Latest revision as of 14:04, 11 November 2021

Introduction

Datacenter switchovers are a standard response to certain types of disasters (web search). Technology companies regularly practice them to make sure that everything will work properly when the process is needed. Switching between datacenters also make it easier to do some maintenance work on non-active servers (e.g. database upgrades/changes), so while we're serving traffic from datacenter A, we can do all that work at datacenter B.

A Wikimedia datacenter switchover (from eqiad to codfw, or vice-versa) comprises switching over multiple different components, some of which can happen independently and many of which need to happen in lockstep. This page documents all the steps needed to switch over from a master datacenter to another one, broken up by component. SRE Service Operations maintains the process and software necessary to run the switchover.
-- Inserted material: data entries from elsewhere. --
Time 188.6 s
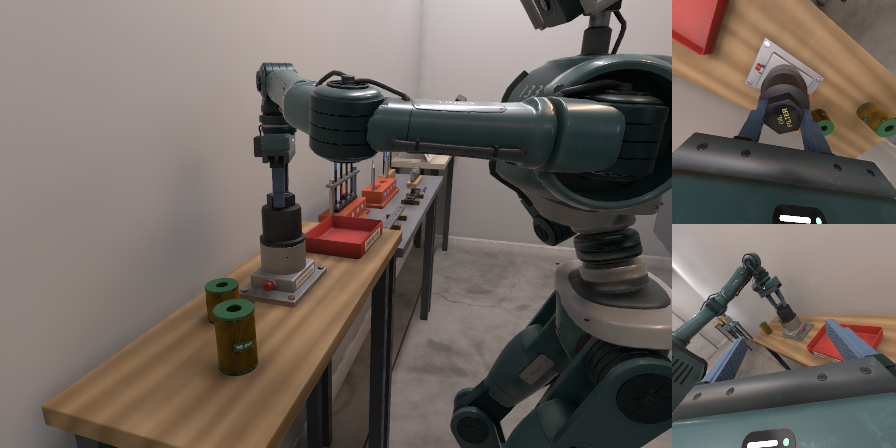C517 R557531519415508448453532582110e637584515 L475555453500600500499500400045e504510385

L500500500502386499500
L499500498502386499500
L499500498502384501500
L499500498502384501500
Weeks in advance preparation

  • 10 weeks before: Coordinate dates and communication plan with involved groups: Switch_Datacenter/Coordination
  • 3 weeks before: Run a "live test" of the cookbooks by "switching" from the passive DC to the active DC. The --live-test flag will skip actions that could harm the active DC or do them on the passive DC. This will instrument most of the code paths used in the switchover and help identify issues. This process will !log to SAL so you should coordinate with others, but otherwise should be non-disruptive. Due to changes since the last switchover you can expect code changes to become necessary, so take the time and assistance needed into account.

Overall switchover flow

In a controlled switchover we first deactivate services in the primary datacenter and second deactivate caching in the datacenter. The next step is to switch Mediawiki itself. About a week later we activate caching in the datacenter again, as we believe that testing the situation without caching in the datacenter is sufficient.
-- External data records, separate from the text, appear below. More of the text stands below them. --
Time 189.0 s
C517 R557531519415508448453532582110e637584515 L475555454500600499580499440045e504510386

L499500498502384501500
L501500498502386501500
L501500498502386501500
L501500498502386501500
Typical scheduling looks like:

  • Monday 14:00 UTC Services
  • Monday 15:00 UTC Caching (traffic)
  • Tuesday 14:00 UTC Mediawiki

The following week reactivate caching. 6+ Weeks later switchback Mediawiki

Per-service switchover instructions

MediaWiki

We divide the process in logical phases that should be executed sequentially. Within any phase, top-level tasks can be executed in parallel to each other, while subtasks are to be executed sequentially to each other. The phase number is referred to in the names of the tasks in the operations/cookbooks repository, in the cookbooks/sre/switchdc/mediawiki/ path.
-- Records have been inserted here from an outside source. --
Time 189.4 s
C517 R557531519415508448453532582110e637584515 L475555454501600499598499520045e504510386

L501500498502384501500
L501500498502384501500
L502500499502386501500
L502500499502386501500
Days in advance preparation

  1. OPTIONAL: SKIP IN AN EMERGENCY: Make sure databases are in a good state. Normally this requires no operation, as the passive datacenter databases are always prepared to receive traffic, so there are no actionables. Some things that #DBAs normally should make sure for the most optimal state possible (sanity checks):
    • There is no ongoing long-running maintenance that affects database availability or lag (schema changes, upgrades, hardware issues, etc.). Depool those servers that are not ready.
    • Replication is flowing from eqiad -> codfw and from codfw -> eqiad (replication is usually stopped in the passive -> active direction to facilitate maintenance)
    • All database servers have its buffer pool filled up. This is taken care automatically with the automatic buffer pool warmup functionality. For sanity checks, some sample load could be sent to the MediaWiki application server to check requests happen as quickly as in the active datacenter.
    • These were the things we prepared/checked for the 2018 switch
  2. Make absolutely sure that parsercache replication is working from the active to the passive DC. Verify that the parsercache servers are set to read-write in the passive DC. This is important
  3. Check appserver weights on servers in the passive DC, make sure that newer hardware is weighted higher (usually 30) and older hardware is less (usually 25)

Phase 0 - preparation

  1. Disable puppet on maintenance hosts in both eqiad and codfw: 00-disable-puppet.py
  2. Reduce the TTL on appservers-ro, appservers-rw, api-ro, api-rw, jobrunner, videoscaler, parsoid-php to 10 seconds: 00-reduce-ttl.py Make sure that at least 5 minutes (the old TTL) have passed before moving to Phase 1, the cookbook should force you to wait.
  3. Warm up APC running the mediawiki-cache-warmup on the new site clusters. The warmup queries will repeat automatically until the response times stabilize: 00-warmup-caches.py
    • The global "urls-cluster" warmup against the appservers cluster
    • The "urls-server" warmup against all hosts in the appservers cluster.
    • The "urls-server" warmup against all hosts in the api-appservers cluster.
  4. Set downtime for Read only checks on mariadb masters changed on Phase 3 so they don't page. This is not covered by the switchdc script.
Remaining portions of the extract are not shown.